So say we know all of that, which science explains how things work.
Using that as the starting base, would it be logical to say, since we know all that, it
means Henry Ford didn't make the Model T because we know how it was made and how it works.
So therefore, this guy doesn't exist.
He couldn't have made it because we know how it works.
I was wondering if that's a good argument.
No, it's not.
Sorry.
Just because you know how something works doesn't mean that the one who made it didn't make it.
So Nikola Tesla invented radio, not Marconi.
And so just because we know that he did that, OK, it doesn't mean we don't.
Know how radio operates.
Because that seems to be the argument that atheists make is that we understand how it works.
And because we know how it works, we can see that it wasn't made.
That's how they necessitate.
No, that's not a logical necessity to say we know how it works, so therefore we know it wasn't made by God.
What you have to get to are the underlying principles, the presuppositions.
So think about it this way.
Every event and every object exists within a
causal chain that precedes backwards in time.
Everything does.
No single event, no single object exists independent
of a context in that causal chain.
What is the initiator of the causal chain?
It's either the case that the causal chain goes back infinitely or it's not the case that it goes back infinitely.
If it goes back infinitely, there are problems with that.
I could get into those and we could show why that's not possible.
Therefore, the only other option is that the causal chain does not go back infinitely.
That means there's a beginning to the causal chain.
Then the causal chain is either personal or it's impersonal.
If it's impersonal, there's certain problems that have to have the necessary sufficient conditions, and I can get into that and show why that
doesn't work.
Then you're left with the personal thing.
Then from there, I can show why a Unitarian idea of God is self -refuting
and doesn't work, why Binitarian doesn't work, and why the Trinitarian is the least
and most efficient number of persons by which the completeness of the nature of God can be
understood and expressed within itself.
Then from there, I would go into the issue of the one and the many, which is a
philosophical conundrum for a lot of people, but it's solved in the Trinitarian essence.

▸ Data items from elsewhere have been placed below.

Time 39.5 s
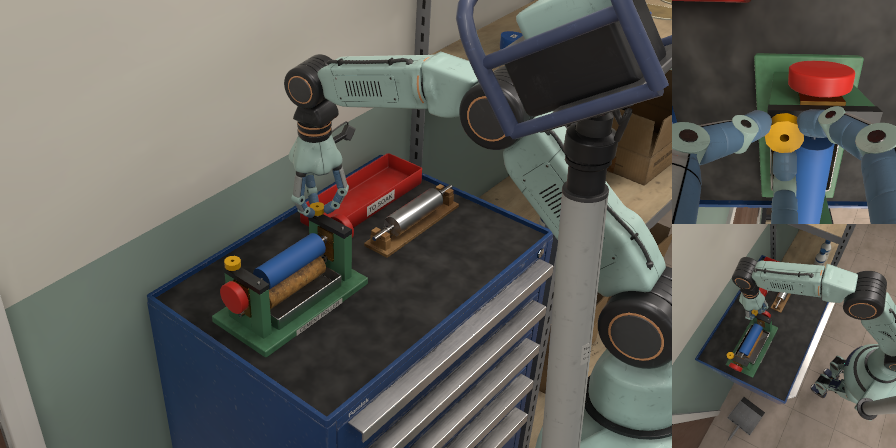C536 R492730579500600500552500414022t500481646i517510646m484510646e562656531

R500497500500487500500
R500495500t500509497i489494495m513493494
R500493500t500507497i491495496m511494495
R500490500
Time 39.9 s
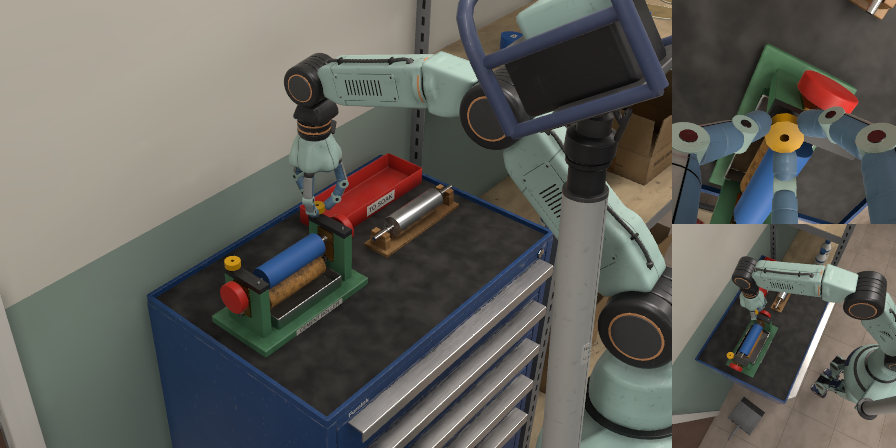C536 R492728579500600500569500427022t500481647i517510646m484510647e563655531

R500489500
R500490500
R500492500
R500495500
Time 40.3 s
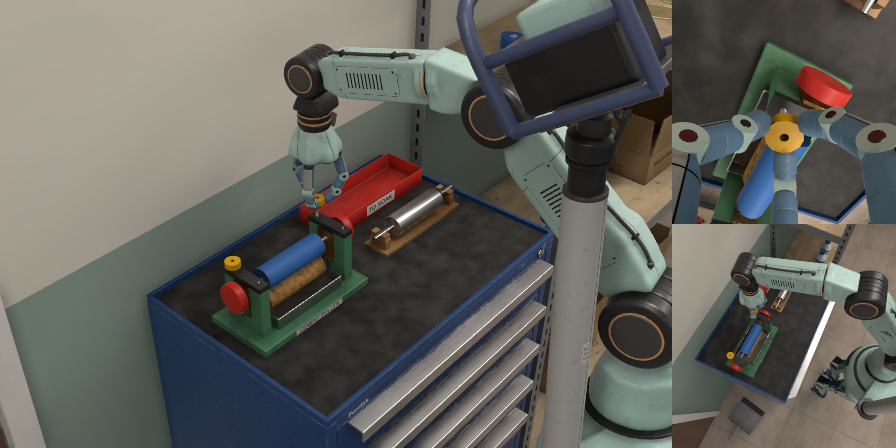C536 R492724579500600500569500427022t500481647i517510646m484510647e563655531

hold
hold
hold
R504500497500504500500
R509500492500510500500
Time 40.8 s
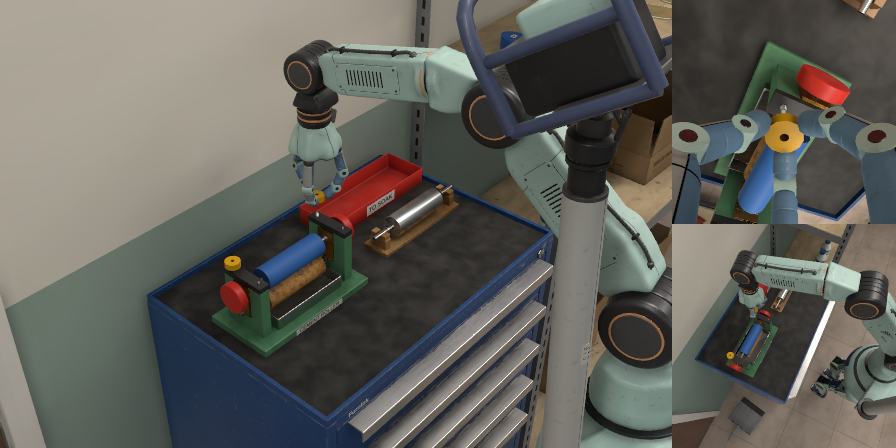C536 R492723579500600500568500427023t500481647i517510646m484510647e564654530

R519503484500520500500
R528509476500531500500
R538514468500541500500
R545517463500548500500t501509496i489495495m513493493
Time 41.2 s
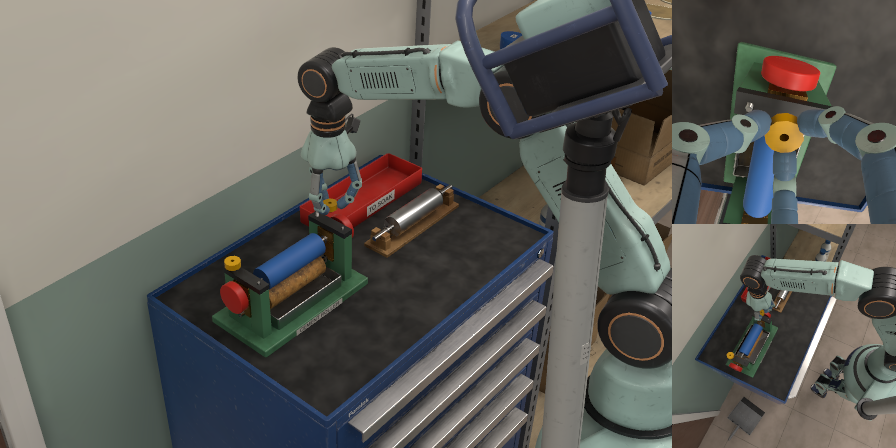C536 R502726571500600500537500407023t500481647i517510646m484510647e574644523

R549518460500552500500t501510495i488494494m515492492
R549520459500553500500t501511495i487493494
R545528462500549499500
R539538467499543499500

Then we get into primary and secondary substances, abstract entities, and some other stuff that's highfalutin talk.
These are the kinds of concepts Christians need to know when they debate atheists at that level.
You have to make sure that when you make a statement that they don't have a way to argue
out of the statement.
You want to get them to the point where they can't argue.

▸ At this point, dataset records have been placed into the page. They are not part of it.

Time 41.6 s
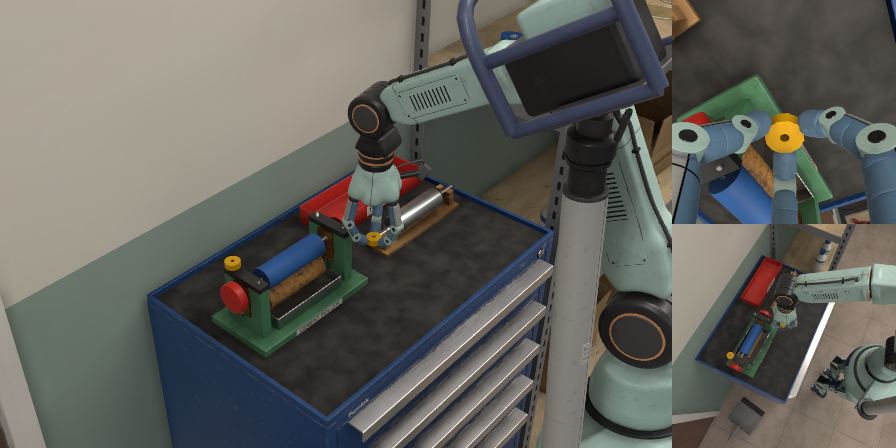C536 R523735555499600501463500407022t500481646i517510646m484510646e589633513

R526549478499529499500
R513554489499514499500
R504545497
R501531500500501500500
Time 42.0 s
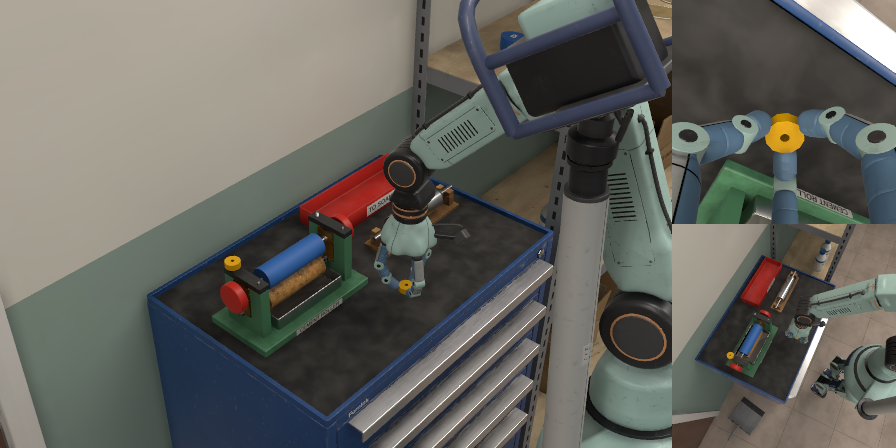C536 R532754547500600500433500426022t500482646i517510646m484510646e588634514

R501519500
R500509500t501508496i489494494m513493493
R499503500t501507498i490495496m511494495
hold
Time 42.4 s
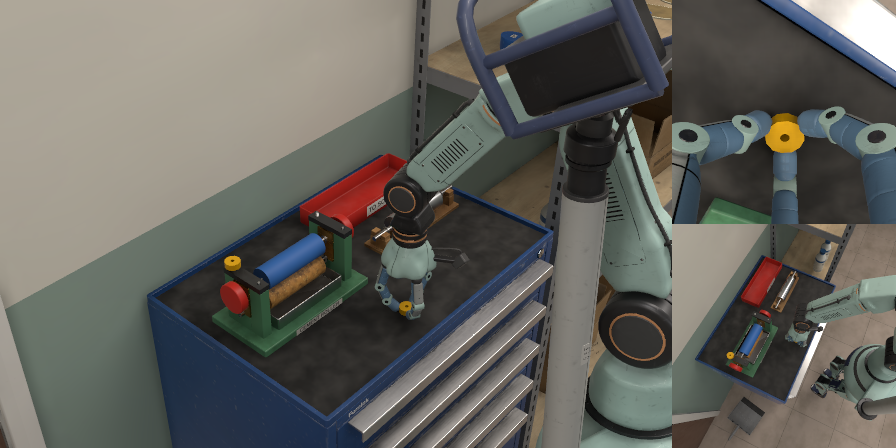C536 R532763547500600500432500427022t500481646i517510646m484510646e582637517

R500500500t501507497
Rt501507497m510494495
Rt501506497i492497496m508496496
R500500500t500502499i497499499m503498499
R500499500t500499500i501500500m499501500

That's what you want to do.
You've got to practice that.
It's hard.
Sometimes, though.
All right?
Okay.
Well, that more or less covers what I was calling to ask.
Yeah, I've talked to hundreds and hundreds and hundreds of atheists and debated them.
Atheism is very weak.
It cannot account for our existence.
It cannot account for any objective moral standard, and it cannot account for
rationality, the universality of the laws of logic, and things like that.
So in the three major areas of thought and
categories of thought, understanding, knowledge, etc., atheism cannot provide the necessary
preconditions.
So that's something to point out.
And there's other areas we can talk about.
But I've written a book called Apologetics and Atheism, and you can go to
Amazon and you can find it.
Okay?
So anyway, all right.
Okay.
Anyway, those are my thoughts.
All right.
Well, good.
Keep thinking, man.
Keep thinking.
Keep working it out.
You've got to do.
All right, brother.
Have a good one.
You too.
God bless.
All right.
Hey, we have a few open lines.
877 -207 -2276.
Brittany from Arizona.
Welcome.
Here on the air.
Hi, Matt.
I have some questions about the Presbyterian Church.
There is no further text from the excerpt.